Once again, the Olympics have come and gone. For the better part of two weeks, the world trained its eye on the city of Rio de Janeiro, then left it to fend for itself amidst the aftershocks of civic and athletic ambition. It seems there are always concerns leading up to these global showcases, from the most recent World Cups in South Africa and Brazil, to the Olympic Games in Sochi, Russia and now Rio. Two months before the Olympics, the governor of Rio de Janeiro declared a state of financial emergency, driving police officers to strike in response to inadequate funding.[1] Local protestors decried the country’s focus on the Olympics at the expense of public corruption, poverty, and lapses in safety and human rights. Across the globe, there were panicked whispers of crime, pollution and terrifying illness. Now Brazil faces a crossroads with the start of the impeachment trial of President Dilma Roussef, and Rio is left with impending ruins of ten billion dollars’ worth of tracks, courts, pools and stadiums. I love the Olympics in concept. Yet even the best ideas are messy in the real world.

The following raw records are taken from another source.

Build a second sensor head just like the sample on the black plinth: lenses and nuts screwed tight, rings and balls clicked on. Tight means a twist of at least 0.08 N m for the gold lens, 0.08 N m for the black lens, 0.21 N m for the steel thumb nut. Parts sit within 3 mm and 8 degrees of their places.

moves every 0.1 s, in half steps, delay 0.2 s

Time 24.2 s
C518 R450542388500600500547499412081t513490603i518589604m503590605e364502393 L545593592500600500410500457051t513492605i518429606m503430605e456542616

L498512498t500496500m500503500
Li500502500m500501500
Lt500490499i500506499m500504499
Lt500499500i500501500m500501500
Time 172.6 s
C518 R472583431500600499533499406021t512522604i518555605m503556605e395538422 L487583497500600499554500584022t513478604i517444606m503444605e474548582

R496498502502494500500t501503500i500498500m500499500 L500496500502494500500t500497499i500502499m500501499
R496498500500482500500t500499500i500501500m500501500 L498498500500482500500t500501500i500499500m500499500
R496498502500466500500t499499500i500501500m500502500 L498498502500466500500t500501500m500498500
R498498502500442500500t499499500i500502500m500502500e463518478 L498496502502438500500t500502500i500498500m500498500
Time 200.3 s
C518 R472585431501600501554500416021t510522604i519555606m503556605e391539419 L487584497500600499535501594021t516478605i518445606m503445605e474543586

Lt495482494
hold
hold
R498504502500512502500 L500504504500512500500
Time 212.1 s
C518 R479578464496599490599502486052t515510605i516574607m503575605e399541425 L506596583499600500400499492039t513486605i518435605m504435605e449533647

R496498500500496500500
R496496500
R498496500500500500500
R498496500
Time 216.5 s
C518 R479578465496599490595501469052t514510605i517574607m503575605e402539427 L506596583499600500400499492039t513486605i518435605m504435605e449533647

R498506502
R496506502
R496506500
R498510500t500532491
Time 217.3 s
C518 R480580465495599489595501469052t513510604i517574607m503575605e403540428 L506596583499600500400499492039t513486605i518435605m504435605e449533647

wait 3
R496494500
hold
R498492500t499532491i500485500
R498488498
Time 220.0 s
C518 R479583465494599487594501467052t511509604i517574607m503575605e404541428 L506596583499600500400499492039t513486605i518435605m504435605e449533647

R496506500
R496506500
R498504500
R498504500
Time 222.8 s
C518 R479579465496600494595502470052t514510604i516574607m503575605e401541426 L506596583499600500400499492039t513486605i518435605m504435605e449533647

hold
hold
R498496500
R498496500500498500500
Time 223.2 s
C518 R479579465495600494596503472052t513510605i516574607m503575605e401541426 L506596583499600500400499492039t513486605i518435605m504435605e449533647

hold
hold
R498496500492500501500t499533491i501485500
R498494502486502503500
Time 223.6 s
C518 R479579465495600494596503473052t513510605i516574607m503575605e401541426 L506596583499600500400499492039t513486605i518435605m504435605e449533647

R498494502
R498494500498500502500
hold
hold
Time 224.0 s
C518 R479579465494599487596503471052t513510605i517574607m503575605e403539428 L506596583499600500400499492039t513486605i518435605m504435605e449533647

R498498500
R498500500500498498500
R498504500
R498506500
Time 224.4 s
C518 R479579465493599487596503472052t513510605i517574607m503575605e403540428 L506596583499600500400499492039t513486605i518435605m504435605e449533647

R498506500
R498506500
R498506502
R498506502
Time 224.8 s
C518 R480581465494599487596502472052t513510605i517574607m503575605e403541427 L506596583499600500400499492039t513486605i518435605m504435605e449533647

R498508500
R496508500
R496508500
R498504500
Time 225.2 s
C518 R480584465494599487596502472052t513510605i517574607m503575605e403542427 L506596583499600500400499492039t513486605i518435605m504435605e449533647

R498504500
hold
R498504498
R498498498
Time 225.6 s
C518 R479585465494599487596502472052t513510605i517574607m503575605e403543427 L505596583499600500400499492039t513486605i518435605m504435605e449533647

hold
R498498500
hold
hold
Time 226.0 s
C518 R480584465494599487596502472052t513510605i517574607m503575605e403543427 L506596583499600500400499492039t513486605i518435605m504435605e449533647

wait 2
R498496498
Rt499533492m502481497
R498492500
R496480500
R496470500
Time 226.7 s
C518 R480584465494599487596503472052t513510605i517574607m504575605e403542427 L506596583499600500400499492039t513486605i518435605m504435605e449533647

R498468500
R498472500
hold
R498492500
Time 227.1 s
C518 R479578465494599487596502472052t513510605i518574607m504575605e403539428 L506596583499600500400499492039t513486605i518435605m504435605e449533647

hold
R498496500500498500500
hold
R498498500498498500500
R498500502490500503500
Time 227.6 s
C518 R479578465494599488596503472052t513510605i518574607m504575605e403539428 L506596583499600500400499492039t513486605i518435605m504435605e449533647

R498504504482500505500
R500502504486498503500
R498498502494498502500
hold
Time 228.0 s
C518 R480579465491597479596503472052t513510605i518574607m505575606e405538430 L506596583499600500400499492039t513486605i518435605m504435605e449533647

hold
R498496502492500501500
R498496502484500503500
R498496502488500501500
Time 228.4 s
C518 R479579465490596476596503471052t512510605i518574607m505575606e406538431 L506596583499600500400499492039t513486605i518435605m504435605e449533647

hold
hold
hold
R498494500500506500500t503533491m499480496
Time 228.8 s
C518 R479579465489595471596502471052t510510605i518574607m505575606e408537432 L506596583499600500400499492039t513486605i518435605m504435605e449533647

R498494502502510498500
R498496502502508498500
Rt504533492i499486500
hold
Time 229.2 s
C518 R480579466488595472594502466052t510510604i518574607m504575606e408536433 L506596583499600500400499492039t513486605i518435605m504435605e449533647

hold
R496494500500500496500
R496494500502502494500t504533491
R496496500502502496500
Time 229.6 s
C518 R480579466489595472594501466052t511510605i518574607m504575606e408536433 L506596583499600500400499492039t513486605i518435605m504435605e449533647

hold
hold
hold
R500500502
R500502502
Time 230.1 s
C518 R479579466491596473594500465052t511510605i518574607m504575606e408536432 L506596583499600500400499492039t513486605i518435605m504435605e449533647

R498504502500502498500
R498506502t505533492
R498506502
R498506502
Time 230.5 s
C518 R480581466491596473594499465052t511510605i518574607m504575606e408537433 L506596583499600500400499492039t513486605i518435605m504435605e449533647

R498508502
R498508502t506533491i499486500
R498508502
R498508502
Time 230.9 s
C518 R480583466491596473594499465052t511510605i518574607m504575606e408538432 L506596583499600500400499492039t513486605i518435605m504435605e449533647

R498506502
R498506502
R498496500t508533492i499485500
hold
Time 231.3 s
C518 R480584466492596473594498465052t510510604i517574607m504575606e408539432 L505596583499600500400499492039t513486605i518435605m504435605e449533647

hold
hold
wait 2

Yet over the course of the next three years and eleven months, most of us will forgetKatinka Hosszu, Adam Peaty, Almaz Ayana and Wayde van Niekerk, all of whom set new world records in Rio.[5] Four years from now, all but the most remarkable stories of the 2016 Olympic Games will be lost from our memories. But when competition begins in Tokyo in 2020, the world will eagerly await the next great Olympic moments delivered by athletes who will enter and depart our lives in less than three weeks.
Whatever magic exists in the Olympics exists even in the midst of political squabbling, gross inequality, crime and discrimination. It transcends defeat and even triumph. It exists in the brief moment before the flash of competition when the world feels alive with possibility. A skinny East African who grew up running barefoot, unable to afford shoes, can beat Americans and Europeans groomed on pristine tracks and trained with the best available athletic technology. A swimmer from Singapore of all places can outrace the best to ever enter a pool.
Yes, you’re far more likely to become an Olympic gymnast if you grow up in suburban America versus the impoverished townships of South Africa. But the moment Olympians toe the starting line, take the field or begin their first tumbling pass, their race, gender, nationality and upbringing cease to matter. The Olympic motto “faster, higher, stronger” is one of equality. The stopwatch, the barbell, and the springboard and vault do not care how competitors reached that stage. Their privileges, luck, hard work and struggles are things of the past. At that moment, each of them has the same opportunity to be the fastest, strongest or most acrobatic man or woman in the world. For all the flaws of the Olympic system, it succeeds every four years in bringing together the best athletes from all corners of the world to compete on a level playing field. And for that reason, I still believe in the idea of the Olympics.